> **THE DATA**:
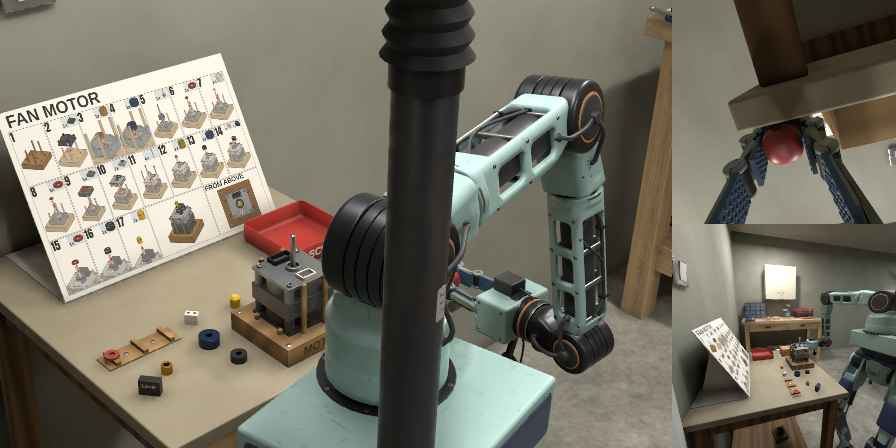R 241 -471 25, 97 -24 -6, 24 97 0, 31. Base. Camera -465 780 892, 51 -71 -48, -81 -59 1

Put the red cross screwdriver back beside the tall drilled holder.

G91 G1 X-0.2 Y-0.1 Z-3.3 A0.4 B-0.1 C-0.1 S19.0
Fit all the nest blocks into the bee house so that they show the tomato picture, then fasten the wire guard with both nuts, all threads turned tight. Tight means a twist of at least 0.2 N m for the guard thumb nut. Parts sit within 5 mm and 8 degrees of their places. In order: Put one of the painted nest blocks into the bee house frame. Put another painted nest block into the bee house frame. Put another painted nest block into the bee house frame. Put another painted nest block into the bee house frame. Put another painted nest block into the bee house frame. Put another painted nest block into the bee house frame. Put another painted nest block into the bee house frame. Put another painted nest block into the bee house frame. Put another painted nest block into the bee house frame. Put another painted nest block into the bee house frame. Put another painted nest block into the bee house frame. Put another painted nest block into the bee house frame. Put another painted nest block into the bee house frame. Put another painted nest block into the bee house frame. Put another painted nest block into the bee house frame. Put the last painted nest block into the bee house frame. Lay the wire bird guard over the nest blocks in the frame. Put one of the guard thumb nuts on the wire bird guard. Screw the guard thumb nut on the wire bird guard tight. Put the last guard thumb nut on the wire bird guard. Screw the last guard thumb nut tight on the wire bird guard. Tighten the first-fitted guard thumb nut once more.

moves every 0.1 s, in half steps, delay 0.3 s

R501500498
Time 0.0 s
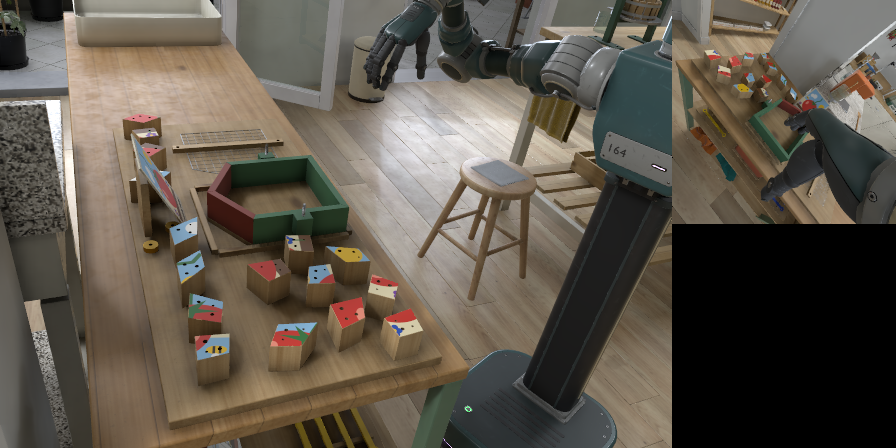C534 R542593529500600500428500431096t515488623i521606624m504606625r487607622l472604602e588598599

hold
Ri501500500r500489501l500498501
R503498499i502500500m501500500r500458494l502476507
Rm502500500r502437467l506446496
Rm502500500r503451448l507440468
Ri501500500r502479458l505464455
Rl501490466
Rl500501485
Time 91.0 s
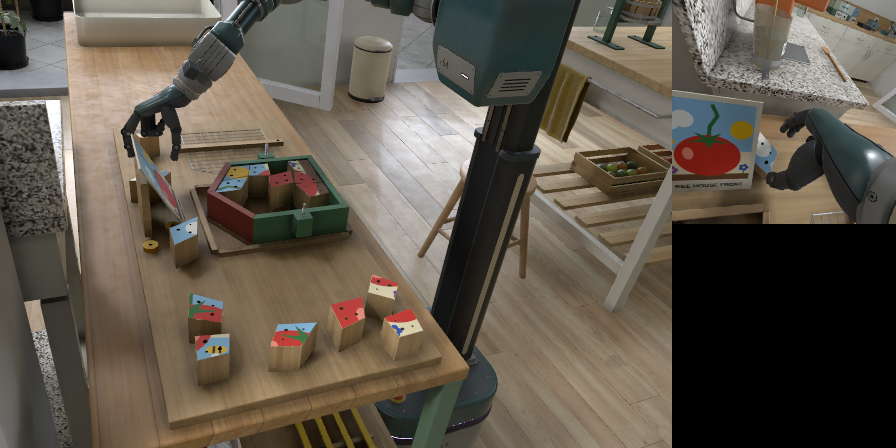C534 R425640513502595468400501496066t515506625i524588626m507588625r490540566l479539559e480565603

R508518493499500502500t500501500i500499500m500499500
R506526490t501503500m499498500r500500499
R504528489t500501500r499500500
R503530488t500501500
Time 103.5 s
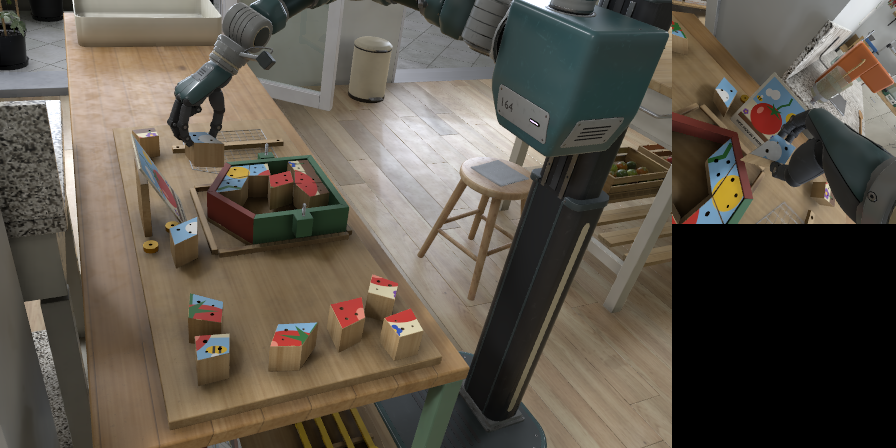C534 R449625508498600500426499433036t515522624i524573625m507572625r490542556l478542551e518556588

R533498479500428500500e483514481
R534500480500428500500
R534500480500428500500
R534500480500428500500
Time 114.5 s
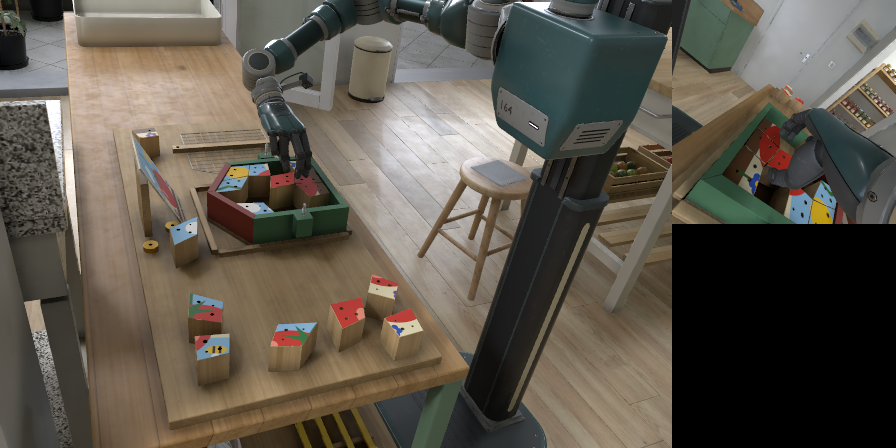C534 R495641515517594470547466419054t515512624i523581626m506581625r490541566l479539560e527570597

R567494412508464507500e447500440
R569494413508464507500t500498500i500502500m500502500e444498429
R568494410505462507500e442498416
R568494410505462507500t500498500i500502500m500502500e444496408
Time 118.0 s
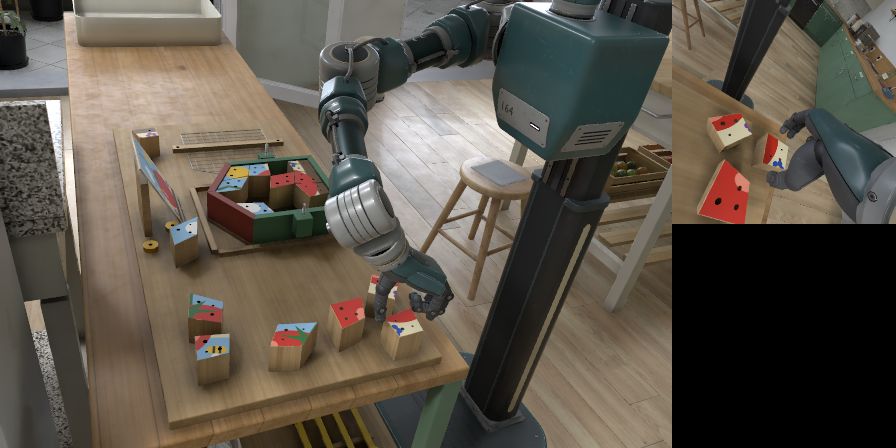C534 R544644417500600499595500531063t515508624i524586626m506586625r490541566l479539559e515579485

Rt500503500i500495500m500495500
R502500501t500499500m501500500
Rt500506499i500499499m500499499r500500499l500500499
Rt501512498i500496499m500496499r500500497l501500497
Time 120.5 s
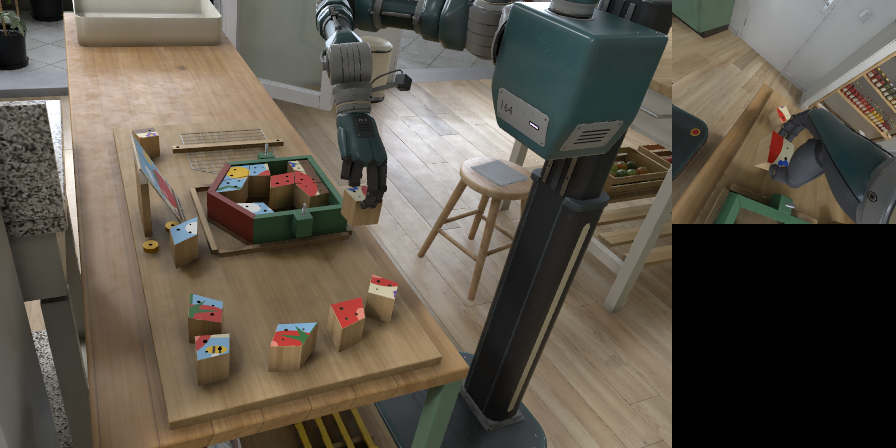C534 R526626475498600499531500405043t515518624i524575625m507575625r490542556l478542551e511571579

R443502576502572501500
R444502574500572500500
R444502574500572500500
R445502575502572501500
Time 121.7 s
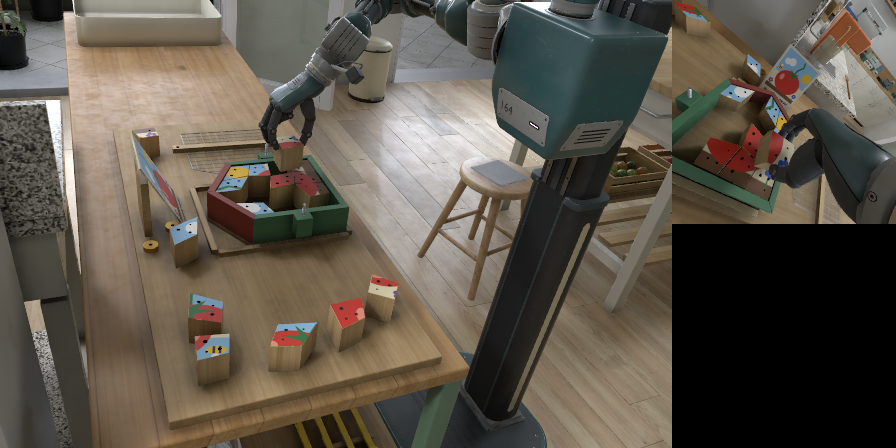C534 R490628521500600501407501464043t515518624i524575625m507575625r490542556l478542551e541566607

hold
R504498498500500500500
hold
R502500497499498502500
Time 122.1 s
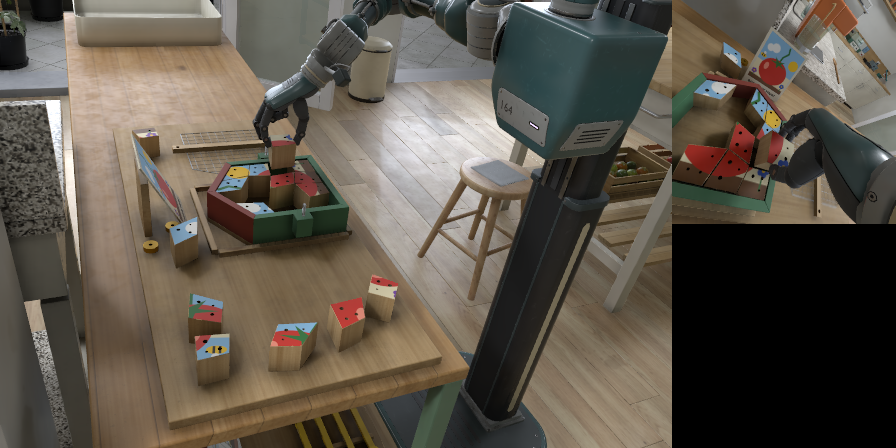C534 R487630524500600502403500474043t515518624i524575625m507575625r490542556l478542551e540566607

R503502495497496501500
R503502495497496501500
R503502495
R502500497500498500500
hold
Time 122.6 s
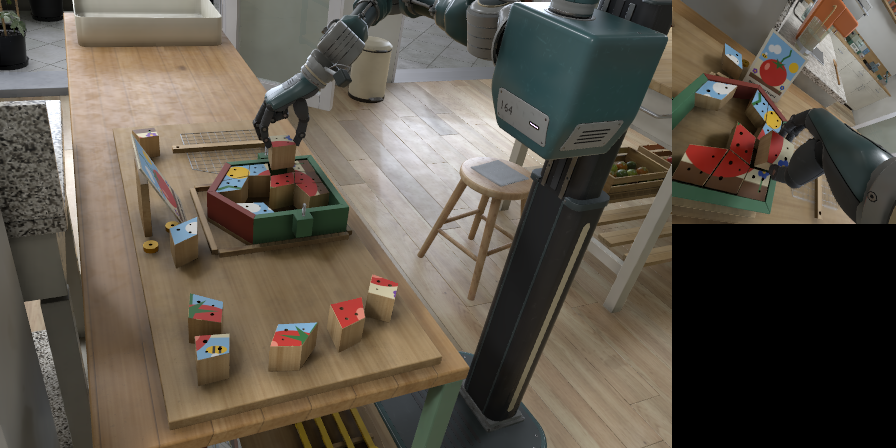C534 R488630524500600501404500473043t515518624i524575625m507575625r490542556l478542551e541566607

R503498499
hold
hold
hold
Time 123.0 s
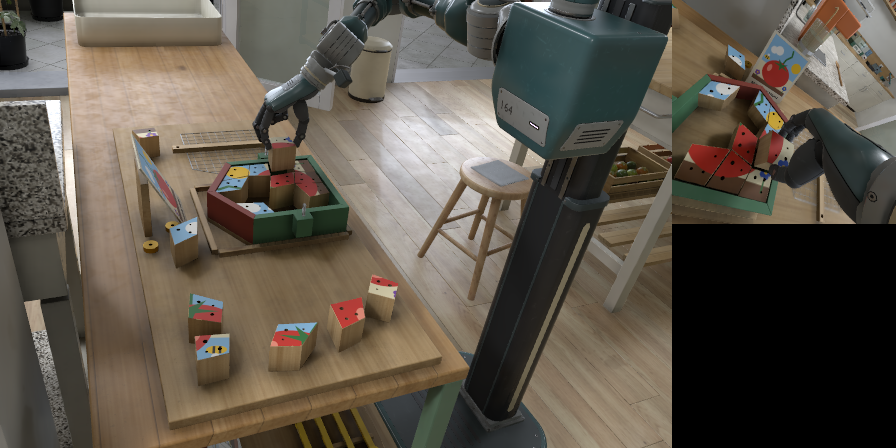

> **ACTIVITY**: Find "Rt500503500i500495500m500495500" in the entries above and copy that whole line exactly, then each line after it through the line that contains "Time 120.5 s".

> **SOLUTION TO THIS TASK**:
Rt500503500i500495500m500495500
R502500501t500499500m501500500
Rt500506499i500499499m500499499r500500499l500500499
Rt501512498i500496499m500496499r500500497l501500497
Time 120.5 s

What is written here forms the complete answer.